Main research purpose: According to the relevant provisions of bioequivalence test, BUFFERIN Combination Tab. A81 (specification: each tablet contains 81 mg aspirin, 22 mg heavy magnesium carbonate, 11 mg aluminum glycolate) with Lion Corporation as the licensee was selected as the reference preparation. The test preparation BUFFERIN Combination Tab. A81 (specification: each tablet contains 81 mg aspirin, 22 mg heavy magnesium carbonate, 11 mg aluminum glycolate) with Puji Biotechnology (Taizhou) Co., Ltd. as the licensee and Lepu Pharmaceutical Technology Co., Ltd. as the production agent was conducted on the fasting and fed human bioequivalence test. The absorption rate and degree of the drug in the test preparation were compared with the reference preparation to see if they were within the acceptable range, and the bioequivalence of the two preparations under fasting and fed conditions was evaluated.

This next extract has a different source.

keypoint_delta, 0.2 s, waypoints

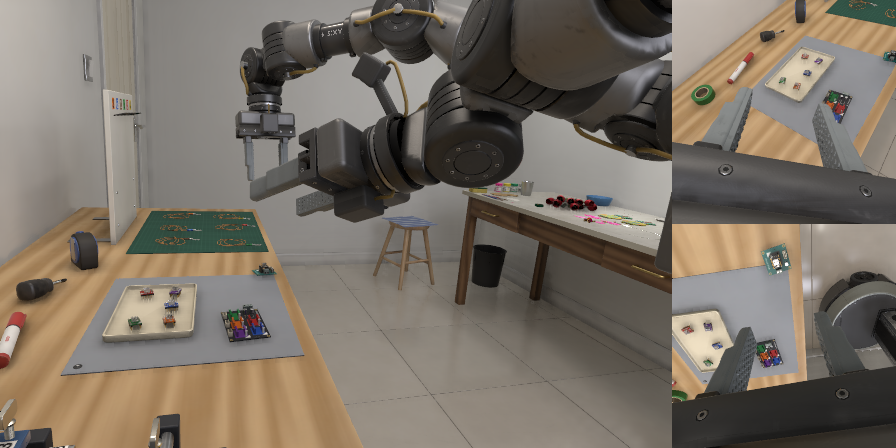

Secondary study objective: To observe the safety of oral administration of the test preparation aluminum magnesium aspirin tablets (II) (specification: each tablet contains 81 mg aspirin, 22 mg heavy magnesium carbonate, 11 mg aluminum glycolate) and the reference preparation aluminum magnesium aspirin tablets (II) (trade name: BUFFERIN Combination Tab. A81, specification: each tablet contains 81 mg aspirin, 22 mg heavy magnesium carbonate, 11 mg aluminum glycolate) to healthy subjects.